The Warm Wall & The Leaking Pole


If you  mention the Warm Wall to senior residents of Laxey Village they might smile knowingly, then speculate happily as to what percentage of the local population had been accidentally conceived within its precincts.

If that edifice does not have a preservation order attached it most certainly should have. Not that it has any architectural merit, just the great blank wall where the Laxey Co-op backed onto the Manx Electric Railway Station. However set against the interior of that wall were the ovens of the Co-op bakery.

If any over enthusiastic courting were to take place there, it would of necessity be much later at night than concerns me at this point. In the early evening it was not unusual to see a line of local lads standing with their backs to that wall, basking in the heat of those ovens.

Now in Laxey Tram Station at that time there was a leaking pole. A pole with faulty insulation which allowed a trickle of electricity to run to earth, just sufficient to give anyone who touched it a stiff jolt. Any newcomer or visitor to the area could be challenged to a foot race, the object of which was to touch the pole and return.
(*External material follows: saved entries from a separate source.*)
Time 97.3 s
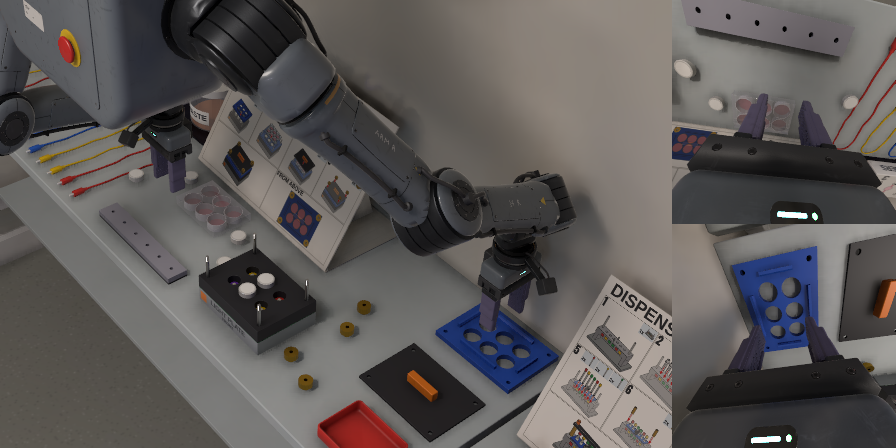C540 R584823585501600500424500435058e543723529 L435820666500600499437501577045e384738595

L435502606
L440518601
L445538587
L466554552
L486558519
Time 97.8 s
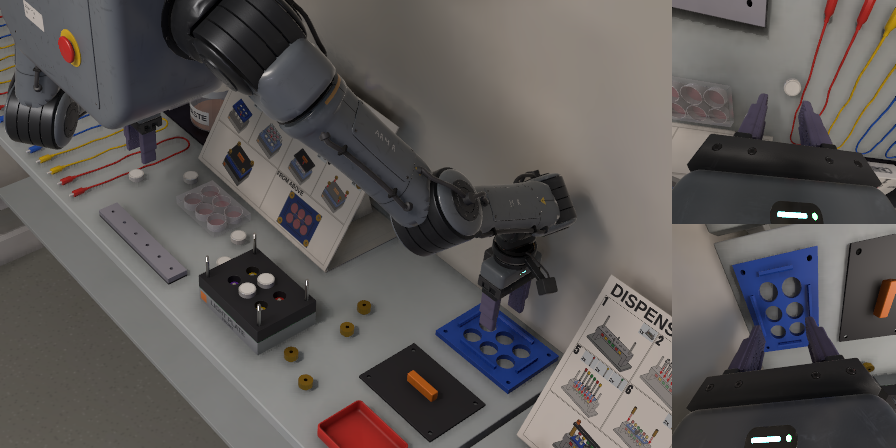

It was amazing how slow the local lads were on the way there, and how fast they could run on the way back when pursued by an avenging victim.

It would be about nine o’clock one late summer evening, seven or eight of us were warming our backs and swapping lies, when onto the scene stalked Monty.

Monty was a black and tan mongrel, not that huge, but big enough. Maybe some Airedale with a bit of collie or Alsatian and goodness knows what else. He was downright unfriendly at best and had bitten at least three people that we knew of. Today he would be put down. However he belonged to Colonel Malinder. The Colonel would not have been unduly perturbed by the knowledge that his pet harboured a predilection for mutilating members of the local peasantry.

Monty came up the path from The Captains Hill and around the back of the church with the Colonel about twenty yards behind him. They never really came anywhere near us, so we took no notice as they headed off towards what is now the Mines Tavern.

Then the atmosphere changed, there was an air of tense expectancy, and I looked around to observe Monty marching purposefully towards that leaking pole.

He definitely had our undivided attention then!

You could tell by the manner of his approach that he was going to give it the treatment, he really was going to stamp his authority on that pole.

The pole however had plans of its own and it stamped its authority on Monty.

I trust you all understand that electricity may be earthed, quite effectively, by means of a stream of fluid.

Granted that with his leg cocked up like that he was a bit off balance, but even so!

It flung him three feet through the air and turned him completely over. In B.M.X.  speak, he did a full three sixty and landed back on his feet.

For a few seconds he crouched, teeth bared, head swivelling wildly from side to side as he glared about him, desperately trying to ascertain who or what could have perpetrated such a vicious assault. Finally, seized by a nameless, primal terror and giving vent to the most unearthly howl you ever heard, he turned and fled.

All of us must have been holding our breath, because someone gave a kind of strangled snort, and immediately the whole group collapsed, laughing helplessly.

Panic stricken, Monty bolted out of the station still howling, across the bridge and up the Ramsey Road on the opposite side of the valley, his howls fading away into the distance toward Minorca.

As for the Colonel he was the wildest man you ever saw, apoplectic hardly covers it. 

His face was puce, his eyes bulging, waxed moustaches vibrating and the veins on his neck and temples standing out like knotted cords. We had never actually observed a grown man dancing with rage before. The prayer of cursing he laid on us would have curdled the milk. 

It would have been a complete waste of effort trying to explain it was not actually our fault. I believed, for a moment, that he might attack us but maybe we were just too many for him.

He would have been safe enough because we were helpless. Some were propped against the wall, one or two had even slid to the ground, while others clung to trees for support, I could only barely see through the tears.

Of course his antics made us worse and our condition only served to infuriate him the more.

We did not see so much of Monty after that incident, however the experience did seem to make him a little pensive.

To our certain knowledge he never again ventured into Laxey Tram Station.